Youtube vid: Repubs. tried to fix Fanni/Freddie in 2004....

Well Sam, since you’re hell-bent on blaming the Democrats, let me point to Bill Black, “a professor of economics and law at the University of Missouri-Kansas City and an authority on the Savings and Loan debacle of the 1980s.”

Read more here…The GOP Blames the Victim. Capitalism sure is fragile if subprime borrowers can ruin it.

This article

seems to say pressure came from all over for f&f to guarantee risky mortgages
came from all over…not just congress.

Isn’t the largest contributing factor the credit default swaps that were made on top of all the mortgage-backed securities? Aren’t the credit default swaps the fundamental reason that the sub-prime crisis has been turned into a catastrophe?

Without this multi-trillion dollar “shadow market”, 5-6% of mortgages defaulting or in danger of defaulting would not have brought down so many Wall Street giants, and potentially the entire economy.

That’s my understanding based on everything I’ve heard so far, and is also mentioned in thelink Clu-Me-In gives above.

If this is the case, then saying that Freddie and Fannie are the single largest contributing factor to the crisis is laying the blame in the wrong place. I see this as an allergic reaction. Sub-prime mortgages are the ‘peanuts’, and the financial system with its credit default swaps is the ‘body’ that went into a near-deadly anaphylactic shock in response to a non-lethal external factor.

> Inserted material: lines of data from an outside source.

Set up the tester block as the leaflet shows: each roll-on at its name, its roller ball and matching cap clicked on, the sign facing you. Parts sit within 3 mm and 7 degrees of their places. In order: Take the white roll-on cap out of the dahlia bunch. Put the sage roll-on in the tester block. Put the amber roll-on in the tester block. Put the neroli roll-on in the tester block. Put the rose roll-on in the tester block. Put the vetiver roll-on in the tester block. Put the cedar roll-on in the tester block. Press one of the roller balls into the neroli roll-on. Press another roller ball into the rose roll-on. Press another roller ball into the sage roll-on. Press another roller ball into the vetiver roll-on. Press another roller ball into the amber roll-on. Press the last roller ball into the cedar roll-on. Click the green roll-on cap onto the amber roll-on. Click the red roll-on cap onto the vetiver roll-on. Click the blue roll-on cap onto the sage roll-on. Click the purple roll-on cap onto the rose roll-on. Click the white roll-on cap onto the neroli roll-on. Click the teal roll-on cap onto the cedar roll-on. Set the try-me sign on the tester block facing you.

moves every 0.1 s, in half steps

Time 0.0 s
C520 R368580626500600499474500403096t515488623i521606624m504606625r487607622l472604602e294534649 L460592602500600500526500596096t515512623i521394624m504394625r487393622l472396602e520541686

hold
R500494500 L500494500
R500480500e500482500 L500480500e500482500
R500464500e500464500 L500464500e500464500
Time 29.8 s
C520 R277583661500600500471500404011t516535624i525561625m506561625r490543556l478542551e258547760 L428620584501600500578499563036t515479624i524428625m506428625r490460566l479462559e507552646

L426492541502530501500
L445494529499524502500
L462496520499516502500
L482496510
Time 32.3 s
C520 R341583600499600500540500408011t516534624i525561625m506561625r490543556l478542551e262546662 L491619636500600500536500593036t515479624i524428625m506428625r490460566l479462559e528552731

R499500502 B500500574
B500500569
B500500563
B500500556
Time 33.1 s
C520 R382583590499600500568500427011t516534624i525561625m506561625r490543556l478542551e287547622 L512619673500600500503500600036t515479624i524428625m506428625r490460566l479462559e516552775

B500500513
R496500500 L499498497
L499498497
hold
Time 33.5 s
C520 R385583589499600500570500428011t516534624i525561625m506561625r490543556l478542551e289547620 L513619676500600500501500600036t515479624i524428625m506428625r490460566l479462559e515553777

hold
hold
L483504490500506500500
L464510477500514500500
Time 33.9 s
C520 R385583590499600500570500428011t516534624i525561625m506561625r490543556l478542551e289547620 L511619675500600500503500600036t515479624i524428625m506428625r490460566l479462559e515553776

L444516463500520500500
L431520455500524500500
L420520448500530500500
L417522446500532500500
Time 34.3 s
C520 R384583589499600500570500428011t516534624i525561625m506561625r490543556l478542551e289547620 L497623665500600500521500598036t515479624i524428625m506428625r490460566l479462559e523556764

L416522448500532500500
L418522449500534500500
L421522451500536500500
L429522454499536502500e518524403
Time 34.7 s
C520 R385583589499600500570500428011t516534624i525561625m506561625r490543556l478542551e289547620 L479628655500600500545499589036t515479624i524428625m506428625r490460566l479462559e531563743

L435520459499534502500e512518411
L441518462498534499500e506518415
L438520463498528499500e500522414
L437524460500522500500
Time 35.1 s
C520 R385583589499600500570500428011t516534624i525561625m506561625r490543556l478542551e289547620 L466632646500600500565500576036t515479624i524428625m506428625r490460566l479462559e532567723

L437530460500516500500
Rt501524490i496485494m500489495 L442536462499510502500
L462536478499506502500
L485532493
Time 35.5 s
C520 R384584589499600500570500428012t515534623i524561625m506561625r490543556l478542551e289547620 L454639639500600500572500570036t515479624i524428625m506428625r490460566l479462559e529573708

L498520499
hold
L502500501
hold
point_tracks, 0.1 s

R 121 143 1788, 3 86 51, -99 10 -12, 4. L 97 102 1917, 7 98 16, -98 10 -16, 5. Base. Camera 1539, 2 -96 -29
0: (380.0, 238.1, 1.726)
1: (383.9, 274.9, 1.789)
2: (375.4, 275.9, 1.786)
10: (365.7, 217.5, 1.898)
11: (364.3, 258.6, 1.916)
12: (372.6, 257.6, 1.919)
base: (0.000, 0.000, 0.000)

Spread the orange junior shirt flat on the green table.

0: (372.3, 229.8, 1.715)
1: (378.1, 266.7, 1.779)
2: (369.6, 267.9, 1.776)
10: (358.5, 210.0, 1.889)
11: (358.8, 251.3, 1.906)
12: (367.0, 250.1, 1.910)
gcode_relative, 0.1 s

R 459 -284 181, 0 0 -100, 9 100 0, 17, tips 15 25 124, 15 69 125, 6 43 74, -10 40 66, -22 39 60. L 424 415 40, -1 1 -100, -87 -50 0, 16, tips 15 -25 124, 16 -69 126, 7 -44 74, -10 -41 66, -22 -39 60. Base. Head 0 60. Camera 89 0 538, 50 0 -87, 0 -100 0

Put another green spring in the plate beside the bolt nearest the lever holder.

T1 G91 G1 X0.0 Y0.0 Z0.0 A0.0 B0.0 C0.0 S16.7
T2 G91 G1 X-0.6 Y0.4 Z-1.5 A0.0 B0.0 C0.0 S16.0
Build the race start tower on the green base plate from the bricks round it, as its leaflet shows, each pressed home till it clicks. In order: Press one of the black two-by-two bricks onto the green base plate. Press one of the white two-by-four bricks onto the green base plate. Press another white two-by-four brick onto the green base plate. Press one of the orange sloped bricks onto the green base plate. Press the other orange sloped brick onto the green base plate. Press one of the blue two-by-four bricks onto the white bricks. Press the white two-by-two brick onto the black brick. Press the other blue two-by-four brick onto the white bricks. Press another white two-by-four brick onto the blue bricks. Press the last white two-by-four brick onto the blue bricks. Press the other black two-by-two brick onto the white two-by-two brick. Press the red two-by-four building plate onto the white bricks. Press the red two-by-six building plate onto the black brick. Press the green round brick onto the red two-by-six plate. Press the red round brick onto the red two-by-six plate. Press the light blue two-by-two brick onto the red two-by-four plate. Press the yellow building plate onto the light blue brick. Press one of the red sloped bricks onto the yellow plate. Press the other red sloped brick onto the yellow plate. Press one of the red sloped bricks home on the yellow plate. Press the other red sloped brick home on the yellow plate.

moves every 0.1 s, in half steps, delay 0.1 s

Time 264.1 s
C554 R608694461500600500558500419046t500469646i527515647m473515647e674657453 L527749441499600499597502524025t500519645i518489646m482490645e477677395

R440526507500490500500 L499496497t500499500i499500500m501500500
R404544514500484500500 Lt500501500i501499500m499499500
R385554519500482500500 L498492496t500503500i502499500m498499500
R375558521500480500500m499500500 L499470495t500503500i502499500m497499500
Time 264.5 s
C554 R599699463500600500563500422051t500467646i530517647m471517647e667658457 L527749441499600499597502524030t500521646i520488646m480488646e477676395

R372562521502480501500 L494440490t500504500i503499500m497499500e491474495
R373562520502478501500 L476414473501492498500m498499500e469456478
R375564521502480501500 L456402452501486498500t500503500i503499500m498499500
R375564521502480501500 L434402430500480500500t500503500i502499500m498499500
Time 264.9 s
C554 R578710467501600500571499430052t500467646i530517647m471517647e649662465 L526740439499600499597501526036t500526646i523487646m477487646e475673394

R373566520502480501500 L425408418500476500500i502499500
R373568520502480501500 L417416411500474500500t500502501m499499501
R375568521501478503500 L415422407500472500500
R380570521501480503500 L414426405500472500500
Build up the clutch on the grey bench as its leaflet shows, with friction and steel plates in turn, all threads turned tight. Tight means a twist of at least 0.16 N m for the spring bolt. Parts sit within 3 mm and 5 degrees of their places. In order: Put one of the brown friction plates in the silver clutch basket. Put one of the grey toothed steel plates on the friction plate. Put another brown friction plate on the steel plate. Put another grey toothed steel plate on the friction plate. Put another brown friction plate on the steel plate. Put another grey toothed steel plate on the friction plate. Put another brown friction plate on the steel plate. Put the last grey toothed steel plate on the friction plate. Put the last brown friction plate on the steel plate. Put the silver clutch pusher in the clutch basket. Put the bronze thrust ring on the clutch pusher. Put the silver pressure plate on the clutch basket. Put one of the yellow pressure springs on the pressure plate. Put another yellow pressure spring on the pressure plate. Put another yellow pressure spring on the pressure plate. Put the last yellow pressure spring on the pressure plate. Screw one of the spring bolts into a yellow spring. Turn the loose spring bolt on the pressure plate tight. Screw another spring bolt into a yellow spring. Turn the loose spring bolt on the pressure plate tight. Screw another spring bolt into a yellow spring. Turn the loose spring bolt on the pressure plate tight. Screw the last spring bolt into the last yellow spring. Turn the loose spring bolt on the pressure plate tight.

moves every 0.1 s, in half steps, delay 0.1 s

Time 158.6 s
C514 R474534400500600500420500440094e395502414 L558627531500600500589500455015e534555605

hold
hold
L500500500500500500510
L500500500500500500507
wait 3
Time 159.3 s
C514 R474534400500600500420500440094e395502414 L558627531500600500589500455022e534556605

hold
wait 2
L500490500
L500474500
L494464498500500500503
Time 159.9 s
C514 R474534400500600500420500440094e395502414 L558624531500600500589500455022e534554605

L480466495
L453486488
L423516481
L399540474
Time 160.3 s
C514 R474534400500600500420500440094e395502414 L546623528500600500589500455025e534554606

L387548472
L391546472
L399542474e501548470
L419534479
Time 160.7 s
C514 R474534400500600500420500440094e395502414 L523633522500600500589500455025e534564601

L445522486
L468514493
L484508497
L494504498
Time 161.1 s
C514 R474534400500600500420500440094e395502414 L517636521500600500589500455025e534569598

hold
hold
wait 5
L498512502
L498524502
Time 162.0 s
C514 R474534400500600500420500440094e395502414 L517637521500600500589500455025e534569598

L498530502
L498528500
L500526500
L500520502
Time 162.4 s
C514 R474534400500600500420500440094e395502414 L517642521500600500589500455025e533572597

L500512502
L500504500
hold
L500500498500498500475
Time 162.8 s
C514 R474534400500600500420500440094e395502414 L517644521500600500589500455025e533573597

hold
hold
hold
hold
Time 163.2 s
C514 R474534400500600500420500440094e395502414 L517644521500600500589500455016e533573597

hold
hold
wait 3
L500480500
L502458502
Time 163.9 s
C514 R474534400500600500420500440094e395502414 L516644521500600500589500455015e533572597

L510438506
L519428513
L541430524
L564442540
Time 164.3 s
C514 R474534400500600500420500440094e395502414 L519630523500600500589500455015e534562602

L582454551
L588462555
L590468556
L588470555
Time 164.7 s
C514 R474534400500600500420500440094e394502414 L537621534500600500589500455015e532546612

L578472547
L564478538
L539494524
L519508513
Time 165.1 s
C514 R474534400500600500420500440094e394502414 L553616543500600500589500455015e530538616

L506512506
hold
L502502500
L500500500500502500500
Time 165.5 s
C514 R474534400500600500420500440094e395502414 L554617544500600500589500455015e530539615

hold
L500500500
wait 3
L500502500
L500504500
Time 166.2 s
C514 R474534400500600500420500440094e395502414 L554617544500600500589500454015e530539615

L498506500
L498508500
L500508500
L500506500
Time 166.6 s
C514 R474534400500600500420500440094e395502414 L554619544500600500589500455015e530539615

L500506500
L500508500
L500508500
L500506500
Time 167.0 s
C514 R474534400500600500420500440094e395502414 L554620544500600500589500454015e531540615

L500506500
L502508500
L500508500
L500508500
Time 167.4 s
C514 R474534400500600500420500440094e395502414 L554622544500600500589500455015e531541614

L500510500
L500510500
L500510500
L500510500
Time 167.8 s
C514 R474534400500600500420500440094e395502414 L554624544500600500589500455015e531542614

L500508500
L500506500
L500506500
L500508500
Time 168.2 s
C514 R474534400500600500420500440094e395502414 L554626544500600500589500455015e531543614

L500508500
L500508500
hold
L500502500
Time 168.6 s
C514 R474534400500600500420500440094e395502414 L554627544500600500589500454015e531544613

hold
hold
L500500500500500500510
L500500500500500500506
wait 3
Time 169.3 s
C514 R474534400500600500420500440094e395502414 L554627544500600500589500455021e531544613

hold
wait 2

I guess I’m mildly bewildered on two relatively minor points here: how was it Barney Frank’s committee when the Republicans were in the majority, and why did it take 60% of the committee vote to get it out of the committee instead of a simple Republican majority?

Well. All along I thought you were the hall monitor.

Sorry, I meant “The committee Frank was a member of”. He’s the head of it now.

As for the 60 votes, I already explained that. The Republicans didn’t have a big enough majority to prevent a filibuster, and the straight party-line vote against from the Democrats in committee was a signal that they would vote as a bloc in opposition and perhaps even filibuster. That’s where the 60% comes from - the number required to stop a filibuster. As house leader, you’re not supposed to put a bill of yours on the floor unless you believe it will win. Republians just couldn’t get the support needed from enough Democrats to take the bill to the floor for a vote.

It did pass out of committee, however. Just as severely damaged goods.

The amount of Fannie Mae’s exposure in late 2007 to what it defines as “sub-prime” mortgages is not necessarily the same thing as the total amount of subprime mortgages bought by both Fannie and Freddie over the last few years. In other words, you are comparing apples and oranges

I linked to that document primarily to show you were incorrect to the extent you claim that Fannie and Freddie did not take part in the subprime mortgage market.

That document would not appear competent to show the total amount of subprime mortgages purchased by Fannie and Freddie in recent years for the following reasons:

  1. It does NOT include loans purchased or guaranteed by Freddie Mac.

  2. Its definition of “sub-prime” is not clear and is in any even different from the definition used by the source for the article you link.

  3. It purports to show “exposure,” which is not necessarily the same thing as total loans purchased in recent years.

  4. It was prepared by an entity with an interest in minimizing its appearance of exposure to sub-prime mortgages.